Room: AAPM ePoster Library
Purpose: In some cases of upper extremity IGRT where the treatment isocenter is laterally displaced from the torso, only a partial-arc CBCT scan is possible. Partial-arc scans have a small (~25 cm) field of view (FOV) which can exclude a large volume of patient tissue, leading to image artifacts and low image quality. In this study we investigated the image quality of CBCT partial-arc protocols as a function of kV and CTDI.

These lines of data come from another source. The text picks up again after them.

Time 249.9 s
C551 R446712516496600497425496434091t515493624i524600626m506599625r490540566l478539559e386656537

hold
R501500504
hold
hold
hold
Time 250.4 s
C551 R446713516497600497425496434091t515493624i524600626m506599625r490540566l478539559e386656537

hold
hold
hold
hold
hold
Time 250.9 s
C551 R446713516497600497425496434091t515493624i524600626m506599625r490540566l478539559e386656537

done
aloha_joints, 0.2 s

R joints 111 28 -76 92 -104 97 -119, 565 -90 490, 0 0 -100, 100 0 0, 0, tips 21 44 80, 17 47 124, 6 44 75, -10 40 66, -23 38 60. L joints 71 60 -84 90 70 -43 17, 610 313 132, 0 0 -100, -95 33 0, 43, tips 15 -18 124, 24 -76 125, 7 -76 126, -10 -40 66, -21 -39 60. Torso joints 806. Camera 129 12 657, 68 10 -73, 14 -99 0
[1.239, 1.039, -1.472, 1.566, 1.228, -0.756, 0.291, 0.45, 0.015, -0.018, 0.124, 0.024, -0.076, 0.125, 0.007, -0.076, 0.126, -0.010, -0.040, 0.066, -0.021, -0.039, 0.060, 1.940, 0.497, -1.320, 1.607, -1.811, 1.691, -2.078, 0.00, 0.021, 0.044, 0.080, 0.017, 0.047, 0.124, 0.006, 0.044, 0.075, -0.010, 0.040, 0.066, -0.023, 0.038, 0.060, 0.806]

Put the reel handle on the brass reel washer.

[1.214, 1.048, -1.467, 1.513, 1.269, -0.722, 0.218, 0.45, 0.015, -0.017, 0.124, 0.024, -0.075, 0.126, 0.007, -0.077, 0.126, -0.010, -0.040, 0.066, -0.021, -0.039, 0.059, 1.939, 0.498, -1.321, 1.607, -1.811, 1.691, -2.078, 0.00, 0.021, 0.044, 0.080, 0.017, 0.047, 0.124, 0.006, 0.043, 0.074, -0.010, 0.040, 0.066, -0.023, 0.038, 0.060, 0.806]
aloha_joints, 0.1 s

Methods: Eight CBCT protocols (using 100 kV, 125 kV and 140 kV) with CTDIs ranging from 0.32 to 2.4 cGy were studied on a Varian TrueBeam system. Image quality was assessed by scanning an ACR CT phantom with a TomoTherapy "cheese" phantom (30 cm diameter) placed laterally outside of the FOV to simulate the patient body. The ACR phantom images were analysed for uniformity, noise, contrast-to-noise ratio (CNR), Hounsfield unit (HU) accuracy and spatial resolution. The study was performed on six Varian TrueBeam systems to assess machine-to-machine variations.
Results: Image noise was reduced as a function of CTDI, however, there was no obvious increase in CNR with CTDI due to significant out-of-FOV image artifacts. Large HU inaccuracies were observed for all protocols, with the 140 kV scans experiencing the greatest machine-to-machine variations. The limiting spatial resolution increased slightly (5 to 6 lp/cm) with CTDI, while uniformity was unaffected by CTDI or kV. Qualitatively, images acquired with larger CTDIs appeared to be less influenced by streaking artifacts.
Conclusion: In partial-arc CBCT scans with large out-of-FOV artifacts, some image quality improvement is achievable by using a protocol with an increased CTDI. However, the relationship between dose and image quality is not straightforward. In clinical practice, the protocol with the lowest CTDI with acceptable image quality for the task should be used.